To set a symbol at a particular coordinate in an Image.  A symbol is realized by using a matrix, which is one of arguments given by the user.

Class

Image, Image_flt, Image_int, Image_sht, Image_uch, Image_bln

Usage

For class Image

{void} object.SETSYMB({double} argm1, {double} argm2, {Matrix} argm3)

For class Image_flt

{void} object.SETSYMB({double} argm1, {double} argm2, {Matrix_flt} argm3)

For class Image_int

{void} object.SETSYMB({double} argm1, {double} argm2, {Matrix_int} argm3)

For class Image_sht

{void} object.SETSYMB({double} argm1, {double} argm2, {Matrix_sht} argm3)

For class Image_uch

{void} object.SETSYMB({double} argm1, {double} argm2, {Matrix_uch} argm3)

For class Image_bln

{void} object.SETSYMB({double} argm1, {double} argm2, {Matrix_bln} argm3)

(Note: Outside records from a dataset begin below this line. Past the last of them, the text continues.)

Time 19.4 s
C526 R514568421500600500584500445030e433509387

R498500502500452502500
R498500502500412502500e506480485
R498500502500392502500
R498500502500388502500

argm1 = x coordinate at which the center of the symbol is placed

argm2 = y coordinate at which the center of the symbol is placed

argm3 = matrix being used as a symbol to place on the calling matrix

Example:

->A = [ 0 1 0; 1 1 1; 0 1 0 ]
->B.setsybm(100.5 ,200.256, A)
->

See also (class function)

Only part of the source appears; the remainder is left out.